That's non-sense, it's a mental disorder, that's clear.
In contrast, that is good and something I thought about, too, and already hinted with my idea of mail bombing. Maybe the solution for giving depersonalization disorder more attention would be to change this? To become a threat or at least nuisance to society?
Yes, I know it is defined as a mental disorder, but what the hell is a mental disorder? Nobody has ever been able to answer that question for me in a scientific way! Is it a material condition of the brain? If so, what is the difference between a mental disorder and a brain disease? Is it a way of classifying undesirable, disturbing, destructive or self-destructive behavior? If that is the case, why is psychiatry a branch of medicine and not a branch of the law (or is psychiatry a branch of the law)? Why are there “mental health” laws? Why can a person be treated for a “mental illness” against his will (despite the fact that there are no valid diagnostic tests for any mental illness, and treatments are underwhelming and frequently destructive), but he cannot be forcibly treated for physical illness, even when the presence of that illness can be validly identified, effectively treated, and otherwise can be fatal? Well, he can be forcibly treated if psychiatrists also testify that he is mentally disordered as well. Can you provide me a scientific definition of mental disorder that is either materialistic-mechanistic or at least descriptive and phenomenological? Why should DPDR, Oppositional Defiant Disorder, Pedophilia, and Factitious Disorders (I.e. faking or intentionally making oneself sick) belong in the same category? What do they all have in common?
The DSM-V describes mental disorder the following way:
1) A behavioral or psychological syndrome or pattern that occurs in an individual (in other words, a stereotyped pattern of thinking or acting)
2) Reflects and underlying psychobiological dysfunction (would anybody care to explain to me what a “psychobiological dysfunction” is? It sounds a lot like when Descartes incoherently claimed that the soul was a non corporeal entity that was nevertheless located inside the pineal gland)
3) The consequences of which are clinically significant (whatever that means) distress or disability (in other words, suffering or disability is a necessary condition for a mental disorder, but not for an organic disease)

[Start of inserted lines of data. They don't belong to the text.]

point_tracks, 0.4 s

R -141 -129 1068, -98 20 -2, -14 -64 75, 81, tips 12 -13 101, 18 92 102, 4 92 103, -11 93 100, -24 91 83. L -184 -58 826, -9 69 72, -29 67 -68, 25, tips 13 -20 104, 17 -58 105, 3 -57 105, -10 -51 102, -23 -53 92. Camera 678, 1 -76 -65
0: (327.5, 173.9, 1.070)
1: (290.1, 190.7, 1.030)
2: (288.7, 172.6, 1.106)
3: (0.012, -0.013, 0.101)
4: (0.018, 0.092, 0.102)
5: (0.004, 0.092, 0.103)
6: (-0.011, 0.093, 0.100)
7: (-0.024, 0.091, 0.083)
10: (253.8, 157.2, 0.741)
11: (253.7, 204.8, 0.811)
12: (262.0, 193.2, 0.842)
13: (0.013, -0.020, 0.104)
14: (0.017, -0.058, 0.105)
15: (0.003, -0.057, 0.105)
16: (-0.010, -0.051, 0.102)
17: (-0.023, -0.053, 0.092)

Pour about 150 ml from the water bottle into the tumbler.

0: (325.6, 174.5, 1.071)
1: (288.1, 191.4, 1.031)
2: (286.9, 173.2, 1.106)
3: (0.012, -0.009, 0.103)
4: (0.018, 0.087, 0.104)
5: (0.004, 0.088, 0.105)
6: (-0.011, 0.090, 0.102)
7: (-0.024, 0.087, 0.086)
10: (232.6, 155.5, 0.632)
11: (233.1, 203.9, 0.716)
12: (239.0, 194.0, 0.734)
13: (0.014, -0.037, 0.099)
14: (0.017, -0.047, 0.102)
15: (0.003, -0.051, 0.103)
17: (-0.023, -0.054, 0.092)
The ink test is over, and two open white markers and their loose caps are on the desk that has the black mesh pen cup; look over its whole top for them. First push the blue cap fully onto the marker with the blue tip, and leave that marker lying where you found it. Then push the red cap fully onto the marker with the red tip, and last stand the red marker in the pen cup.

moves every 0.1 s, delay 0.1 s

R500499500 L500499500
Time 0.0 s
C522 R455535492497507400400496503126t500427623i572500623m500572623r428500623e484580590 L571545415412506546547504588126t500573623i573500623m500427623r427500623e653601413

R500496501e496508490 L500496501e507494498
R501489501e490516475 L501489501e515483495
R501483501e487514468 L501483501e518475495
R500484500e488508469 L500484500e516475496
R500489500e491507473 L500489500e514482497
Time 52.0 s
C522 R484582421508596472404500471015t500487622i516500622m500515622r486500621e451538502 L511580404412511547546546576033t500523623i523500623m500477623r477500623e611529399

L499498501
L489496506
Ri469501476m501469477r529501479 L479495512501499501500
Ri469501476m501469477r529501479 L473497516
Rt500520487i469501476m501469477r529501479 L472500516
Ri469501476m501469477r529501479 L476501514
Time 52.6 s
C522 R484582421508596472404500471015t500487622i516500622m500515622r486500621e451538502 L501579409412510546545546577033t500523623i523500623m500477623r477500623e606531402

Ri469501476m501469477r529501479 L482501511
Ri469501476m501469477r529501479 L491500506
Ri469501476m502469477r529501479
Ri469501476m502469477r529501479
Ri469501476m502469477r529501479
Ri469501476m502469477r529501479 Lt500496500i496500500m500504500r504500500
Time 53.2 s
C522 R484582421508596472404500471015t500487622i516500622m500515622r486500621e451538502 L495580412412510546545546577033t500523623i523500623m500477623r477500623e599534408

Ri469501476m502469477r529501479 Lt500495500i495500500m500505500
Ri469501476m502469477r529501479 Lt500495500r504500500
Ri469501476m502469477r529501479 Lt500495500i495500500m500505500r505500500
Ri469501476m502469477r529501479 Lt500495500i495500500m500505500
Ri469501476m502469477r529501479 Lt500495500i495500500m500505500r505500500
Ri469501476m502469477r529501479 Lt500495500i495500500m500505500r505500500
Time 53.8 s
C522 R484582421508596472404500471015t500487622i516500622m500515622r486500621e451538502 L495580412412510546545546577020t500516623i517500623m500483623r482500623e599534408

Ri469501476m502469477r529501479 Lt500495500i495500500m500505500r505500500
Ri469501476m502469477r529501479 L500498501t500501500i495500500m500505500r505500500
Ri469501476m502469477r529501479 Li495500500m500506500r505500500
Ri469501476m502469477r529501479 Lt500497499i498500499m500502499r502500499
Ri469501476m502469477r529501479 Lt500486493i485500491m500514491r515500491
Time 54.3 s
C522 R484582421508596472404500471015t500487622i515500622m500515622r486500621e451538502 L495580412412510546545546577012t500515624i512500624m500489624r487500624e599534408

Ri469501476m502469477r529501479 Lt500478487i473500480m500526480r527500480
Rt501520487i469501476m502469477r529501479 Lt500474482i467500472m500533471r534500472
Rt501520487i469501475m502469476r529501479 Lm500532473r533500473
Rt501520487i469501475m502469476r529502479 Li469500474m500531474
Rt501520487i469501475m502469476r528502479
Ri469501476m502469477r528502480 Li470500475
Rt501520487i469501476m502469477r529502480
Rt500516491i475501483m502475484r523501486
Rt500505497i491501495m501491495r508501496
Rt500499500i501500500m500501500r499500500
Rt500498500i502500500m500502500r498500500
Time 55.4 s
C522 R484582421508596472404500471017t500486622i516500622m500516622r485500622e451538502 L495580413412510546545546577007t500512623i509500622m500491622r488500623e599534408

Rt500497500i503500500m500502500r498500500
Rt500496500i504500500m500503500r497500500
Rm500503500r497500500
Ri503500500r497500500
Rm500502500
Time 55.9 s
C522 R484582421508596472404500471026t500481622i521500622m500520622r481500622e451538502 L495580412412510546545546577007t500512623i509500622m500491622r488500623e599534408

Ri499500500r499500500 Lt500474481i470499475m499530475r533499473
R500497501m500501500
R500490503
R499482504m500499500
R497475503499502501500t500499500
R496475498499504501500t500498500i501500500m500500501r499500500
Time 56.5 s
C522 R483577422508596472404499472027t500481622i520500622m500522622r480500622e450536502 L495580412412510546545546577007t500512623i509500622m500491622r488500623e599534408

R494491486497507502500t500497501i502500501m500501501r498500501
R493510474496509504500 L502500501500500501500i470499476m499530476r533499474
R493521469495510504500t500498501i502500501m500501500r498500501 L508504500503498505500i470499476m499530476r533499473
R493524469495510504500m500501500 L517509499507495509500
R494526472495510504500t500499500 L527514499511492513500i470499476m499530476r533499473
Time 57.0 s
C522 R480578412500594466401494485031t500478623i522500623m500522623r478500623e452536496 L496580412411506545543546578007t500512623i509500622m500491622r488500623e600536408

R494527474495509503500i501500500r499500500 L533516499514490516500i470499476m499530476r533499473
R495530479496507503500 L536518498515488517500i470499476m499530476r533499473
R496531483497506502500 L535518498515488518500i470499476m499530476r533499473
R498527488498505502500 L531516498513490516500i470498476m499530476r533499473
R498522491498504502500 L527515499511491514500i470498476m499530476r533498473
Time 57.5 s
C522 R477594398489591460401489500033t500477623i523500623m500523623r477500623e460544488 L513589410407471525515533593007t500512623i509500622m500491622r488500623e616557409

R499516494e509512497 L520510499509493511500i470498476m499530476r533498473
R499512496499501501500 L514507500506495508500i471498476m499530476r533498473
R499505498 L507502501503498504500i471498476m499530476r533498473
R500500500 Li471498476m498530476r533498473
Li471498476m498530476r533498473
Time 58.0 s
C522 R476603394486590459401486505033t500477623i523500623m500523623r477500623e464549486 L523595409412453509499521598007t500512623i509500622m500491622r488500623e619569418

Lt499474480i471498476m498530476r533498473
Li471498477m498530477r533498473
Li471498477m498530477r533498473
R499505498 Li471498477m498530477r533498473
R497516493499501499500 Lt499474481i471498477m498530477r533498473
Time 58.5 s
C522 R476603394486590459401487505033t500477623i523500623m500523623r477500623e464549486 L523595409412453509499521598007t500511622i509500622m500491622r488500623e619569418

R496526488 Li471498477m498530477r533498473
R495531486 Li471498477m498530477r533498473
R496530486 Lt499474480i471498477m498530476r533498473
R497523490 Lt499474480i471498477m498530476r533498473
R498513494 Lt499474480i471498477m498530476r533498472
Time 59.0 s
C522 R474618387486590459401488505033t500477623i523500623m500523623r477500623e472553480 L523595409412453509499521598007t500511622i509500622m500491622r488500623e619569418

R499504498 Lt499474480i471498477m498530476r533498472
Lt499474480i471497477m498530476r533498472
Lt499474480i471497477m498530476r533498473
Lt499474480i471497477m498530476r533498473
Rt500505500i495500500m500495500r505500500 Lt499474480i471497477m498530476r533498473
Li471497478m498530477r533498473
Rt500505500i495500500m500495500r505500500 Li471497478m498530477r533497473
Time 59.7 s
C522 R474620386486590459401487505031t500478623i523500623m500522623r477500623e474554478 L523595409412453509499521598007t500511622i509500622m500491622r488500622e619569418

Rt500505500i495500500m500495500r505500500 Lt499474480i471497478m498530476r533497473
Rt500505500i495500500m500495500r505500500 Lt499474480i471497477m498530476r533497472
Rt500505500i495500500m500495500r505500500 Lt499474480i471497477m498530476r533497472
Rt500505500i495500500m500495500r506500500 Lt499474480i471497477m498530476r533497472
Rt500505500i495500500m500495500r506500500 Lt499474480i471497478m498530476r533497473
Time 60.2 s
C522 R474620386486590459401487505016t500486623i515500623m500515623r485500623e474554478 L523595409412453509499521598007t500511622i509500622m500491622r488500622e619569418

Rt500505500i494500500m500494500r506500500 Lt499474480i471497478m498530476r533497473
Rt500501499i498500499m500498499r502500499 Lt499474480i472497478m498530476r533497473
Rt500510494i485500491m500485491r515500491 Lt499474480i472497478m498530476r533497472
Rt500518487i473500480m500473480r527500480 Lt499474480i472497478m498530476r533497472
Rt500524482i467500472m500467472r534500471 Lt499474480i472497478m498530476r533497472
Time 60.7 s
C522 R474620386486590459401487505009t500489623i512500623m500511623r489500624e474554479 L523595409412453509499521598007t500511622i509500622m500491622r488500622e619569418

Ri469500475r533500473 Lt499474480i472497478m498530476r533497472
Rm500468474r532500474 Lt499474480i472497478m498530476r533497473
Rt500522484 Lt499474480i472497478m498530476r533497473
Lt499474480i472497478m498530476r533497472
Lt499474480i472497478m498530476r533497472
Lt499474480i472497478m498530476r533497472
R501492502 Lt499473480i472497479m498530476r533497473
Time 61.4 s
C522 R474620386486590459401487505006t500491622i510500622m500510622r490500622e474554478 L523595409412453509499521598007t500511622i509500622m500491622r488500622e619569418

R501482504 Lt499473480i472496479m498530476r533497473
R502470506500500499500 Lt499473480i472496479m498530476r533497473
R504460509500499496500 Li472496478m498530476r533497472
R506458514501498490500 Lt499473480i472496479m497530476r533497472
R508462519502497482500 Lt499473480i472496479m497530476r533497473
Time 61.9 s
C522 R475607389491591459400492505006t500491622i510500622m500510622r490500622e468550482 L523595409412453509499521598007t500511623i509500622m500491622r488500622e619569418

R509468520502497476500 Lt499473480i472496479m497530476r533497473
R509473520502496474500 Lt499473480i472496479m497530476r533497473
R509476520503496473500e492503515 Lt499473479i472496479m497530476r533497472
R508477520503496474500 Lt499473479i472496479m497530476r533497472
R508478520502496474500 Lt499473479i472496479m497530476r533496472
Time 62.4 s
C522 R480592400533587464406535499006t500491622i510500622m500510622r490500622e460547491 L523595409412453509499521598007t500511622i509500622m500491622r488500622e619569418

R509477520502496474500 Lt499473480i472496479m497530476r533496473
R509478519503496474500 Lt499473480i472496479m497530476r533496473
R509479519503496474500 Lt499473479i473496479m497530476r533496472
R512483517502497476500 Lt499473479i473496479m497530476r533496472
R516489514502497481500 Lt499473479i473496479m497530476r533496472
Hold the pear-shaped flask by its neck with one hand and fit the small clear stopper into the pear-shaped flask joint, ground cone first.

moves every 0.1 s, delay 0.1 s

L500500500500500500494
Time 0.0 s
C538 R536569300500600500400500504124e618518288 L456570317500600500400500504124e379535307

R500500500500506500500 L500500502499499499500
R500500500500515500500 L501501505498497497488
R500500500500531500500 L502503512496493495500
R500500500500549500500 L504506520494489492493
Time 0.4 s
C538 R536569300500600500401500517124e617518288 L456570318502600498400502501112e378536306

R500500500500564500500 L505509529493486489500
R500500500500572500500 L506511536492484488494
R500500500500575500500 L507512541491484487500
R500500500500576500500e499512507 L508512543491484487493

4) Must not be merely an expected response to common stressors or losses, or a culturally sanctioned response to a particular event or ritual (in other words, the person who does what he is expected to is not mentally ill, but the person who acts differently or thinks for himself might be)
5). Primarily the result of social deviance or conflicts with society
The only one of those 5 descriptions that is even suggestive of a scientific medical problem is #2, and I have no idea what “psychobiological” even means. This would all be so absurd to anybody who is interested in thinking clearly, but it makes perfect sense if we understand psychiatry as as an extra-legal form of social control.
In contrast, an organic disease is “a morbid condition of the cells, tissues, organs, or physiology of an organism that is causally related to a significant reduction in that organism’s agential capacity or life expectancy.” A very straightforward scientific materialist and mechanistic definition.
In answer to your final question, becoming a threat or a nuisance to society is out of the question for us. We’ve already been denominated—voluntarily or involuntarily—as crazy mental patients. Becoming a more visible menace to society would only validate that we are crazy and likely lead to forced hospitalization and “treatment” for a non-existent disease.
To paraphrase Voltaire: clearly, if mental illness were not to exist, it would be necessary to invent it.